On Tue, Jul 28, 2020 at 11:55:12AM -0400, Derrick Stolee wrote:
> On 7/28/2020 5:13 AM, Abhishek Kumar via GitGitGadget wrote:
> > From: Abhishek Kumar <abhishekkumar8222@gmail.com>
> > 
> > With preparations done,...
> 
> I feel like this commit could have been made smaller by doing the
> uint32_t -> timestamp_t conversion in a separate patch. That would
> make it easier to focus on the changes to the generation number v2
> logic.
> 

Sure, would seperate into two patches.

> > let's implement corrected commit date offset.
> > We add a new commit-slab to store topological levels while writing
> 
> It's important to add: we store topological levels to ensure that older
> versions of Git will still have the performance benefits from generation
> number v1.
> 

Will do.

> > commit graph and upgrade number of struct commit_graph_data to 64-bits.
> 
> Do you mean "update the generation member in struct commit_graph_data
> to a 64-bit timestamp"? The struct itself also has the 32-bit graph_pos
> member.
> 

Yes, "update the generation number".

> > We have to touch many files, upgrading generation number from uint32_t
> > to timestamp_t.
> 
> Yes, that's why I recommend doing that in a different step.
> 
> > We drop 'detect incorrect generation number' from t5318-commit-graph.sh,
> > which tests if verify can detect if a commit graph have
> > GENERATION_NUMBER_ZERO for a commit, followed by a non-zero generation.
> > With corrected commit dates, GENERATION_NUMBER_ZERO is possible only if
> > one of dates is Unix epoch zero.
> 
> What about the topological levels? Are we caring about verifying the data
> that we start to ignore in this new version? I'm hesitant to drop this
> right now, but I'm open to it if we really don't see it as a valuable test.
> 

We haven't tested the scenario "New Git reads a commit graph without
GDAT chunk" yet. Verifying topological levels (along with many of the
changed offsets) would be a part of the scenario.

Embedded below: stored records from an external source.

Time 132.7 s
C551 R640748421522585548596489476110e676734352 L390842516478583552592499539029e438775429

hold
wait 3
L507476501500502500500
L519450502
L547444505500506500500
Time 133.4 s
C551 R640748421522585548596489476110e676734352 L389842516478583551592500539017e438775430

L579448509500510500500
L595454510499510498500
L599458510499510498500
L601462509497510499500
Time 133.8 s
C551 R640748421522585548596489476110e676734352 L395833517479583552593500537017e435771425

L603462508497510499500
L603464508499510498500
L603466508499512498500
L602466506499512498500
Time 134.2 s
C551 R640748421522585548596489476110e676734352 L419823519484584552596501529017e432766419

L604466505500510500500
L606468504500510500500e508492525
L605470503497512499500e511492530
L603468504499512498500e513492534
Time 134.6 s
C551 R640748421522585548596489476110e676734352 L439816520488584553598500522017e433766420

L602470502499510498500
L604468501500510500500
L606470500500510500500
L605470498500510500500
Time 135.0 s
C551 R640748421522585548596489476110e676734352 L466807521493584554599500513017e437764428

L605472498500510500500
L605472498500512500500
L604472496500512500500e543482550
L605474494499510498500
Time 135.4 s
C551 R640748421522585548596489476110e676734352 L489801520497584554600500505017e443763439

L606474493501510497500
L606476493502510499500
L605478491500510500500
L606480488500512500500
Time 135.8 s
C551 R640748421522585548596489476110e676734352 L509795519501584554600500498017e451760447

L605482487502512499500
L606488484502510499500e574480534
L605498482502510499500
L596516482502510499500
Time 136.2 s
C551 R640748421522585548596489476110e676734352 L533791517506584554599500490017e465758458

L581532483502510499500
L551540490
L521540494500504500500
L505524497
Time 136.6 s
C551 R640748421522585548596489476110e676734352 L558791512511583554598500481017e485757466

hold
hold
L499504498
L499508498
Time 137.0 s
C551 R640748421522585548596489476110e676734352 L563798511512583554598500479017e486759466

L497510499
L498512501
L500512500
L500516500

Now that I think about it, those tests should have been included with
this patch.

> > Signed-off-by: Abhishek Kumar <abhishekkumar8222@gmail.com>
> 
> [...]
>
> Later you assign data->generation to be "max_corrected_commit_date + 1",
> which made me think this should be "current->date - 1". Is that so? Or,
> do we want most offsets to be one instead of zero? Is there value there?
> 

Does it? 

I had hoped most of the offsets could have been zero, as we could take
advantage of the fact that commit-slab zero initializes values and avoid
a commit-slab access.

Right, What I meant to do was:

        /*
         * max_parent_corrected_commit_date is initialized with zero and
         * takes the maximum of
         * (parent->item->date + commit_graph_data_at(parent->item)->generation)
        */

        if (max_parent_corrected_commit_date >= current->date)
        {
                struct commit_graph_data *data = commit_graph_data_at(current);
                data->generation = max_parent_corrected_commit_date + 1;
        }

Thanks for pointing this out!

> [...]

- Abhishek

^ permalink raw reply	[flat|nested] 30+ messages in thread

* Re: [PATCH 0/6] [GSoC] Implement Corrected Commit Date
  2020-07-28 14:54 ` [PATCH 0/6] [GSoC] Implement Corrected Commit Date Taylor Blau
@ 2020-07-30  7:47   ` Abhishek Kumar
  0 siblings, 0 replies; 30+ messages in thread
From: Abhishek Kumar @ 2020-07-30  7:47 UTC (permalink / raw)
  To: Taylor Blau; +Cc: git, gitgitgadget, abhishekkumar8222

On Tue, Jul 28, 2020 at 10:54:58AM -0400, Taylor Blau wrote:
> Hi Abhishek,
> 
> On Tue, Jul 28, 2020 at 09:13:45AM +0000, Abhishek Kumar via GitGitGadget wrote:
> > This patch series implements the corrected commit date offsets as generation
> > number v2, along with other pre-requisites.
> 
> Very exciting. I have been eagerly following your blog and asking
> Stolee about your progress, so I am excited to read these patches.
> 

I am so glad to hear that!

> 
> [...]
> 
> I'm sure that I'll learn more when I get to this point, but I would like
> to hear more about why you want to store the offset rather than the
> corrected commit date itself. It seems that the offset could be either
> positive or negative, so you'd only have the range of a signed integer
> (rather than storing 8 bytes of a time_t for the full breadth of
> possibilities).
> 

Corrected commit dates are at least as big as the committer date, so the
offset (i.e. corrected date - committer date) would never be negative.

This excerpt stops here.